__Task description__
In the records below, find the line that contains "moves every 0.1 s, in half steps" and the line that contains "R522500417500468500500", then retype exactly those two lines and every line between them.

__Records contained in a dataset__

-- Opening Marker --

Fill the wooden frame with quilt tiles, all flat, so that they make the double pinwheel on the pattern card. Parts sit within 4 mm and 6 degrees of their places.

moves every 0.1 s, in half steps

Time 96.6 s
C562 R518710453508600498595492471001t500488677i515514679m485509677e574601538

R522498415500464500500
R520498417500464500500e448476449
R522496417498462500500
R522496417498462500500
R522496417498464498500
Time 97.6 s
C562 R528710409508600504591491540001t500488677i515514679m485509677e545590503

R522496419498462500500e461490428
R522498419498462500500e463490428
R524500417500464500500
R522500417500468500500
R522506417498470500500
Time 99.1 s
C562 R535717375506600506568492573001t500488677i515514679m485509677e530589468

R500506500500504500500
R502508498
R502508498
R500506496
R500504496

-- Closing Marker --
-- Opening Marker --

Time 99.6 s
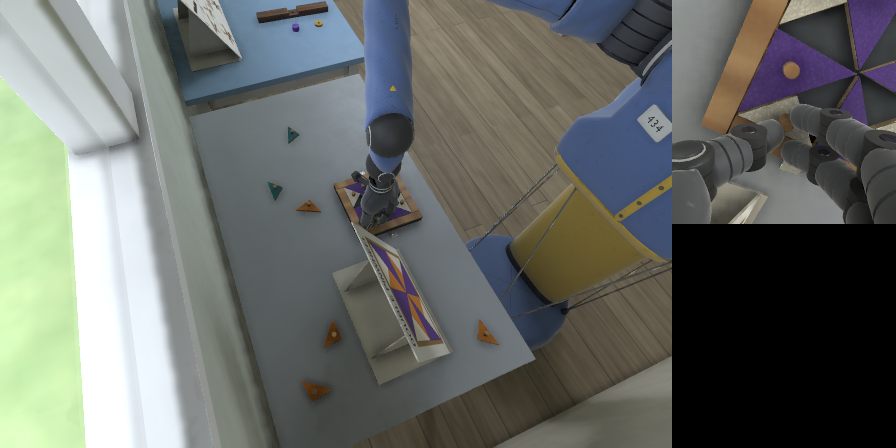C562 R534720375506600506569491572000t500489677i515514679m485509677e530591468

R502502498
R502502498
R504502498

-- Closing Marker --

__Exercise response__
moves every 0.1 s, in half steps

Time 96.6 s
C562 R518710453508600498595492471001t500488677i515514679m485509677e574601538

R522498415500464500500
R520498417500464500500e448476449
R522496417498462500500
R522496417498462500500
R522496417498464498500
Time 97.6 s
C562 R528710409508600504591491540001t500488677i515514679m485509677e545590503

R522496419498462500500e461490428
R522498419498462500500e463490428
R524500417500464500500
R522500417500468500500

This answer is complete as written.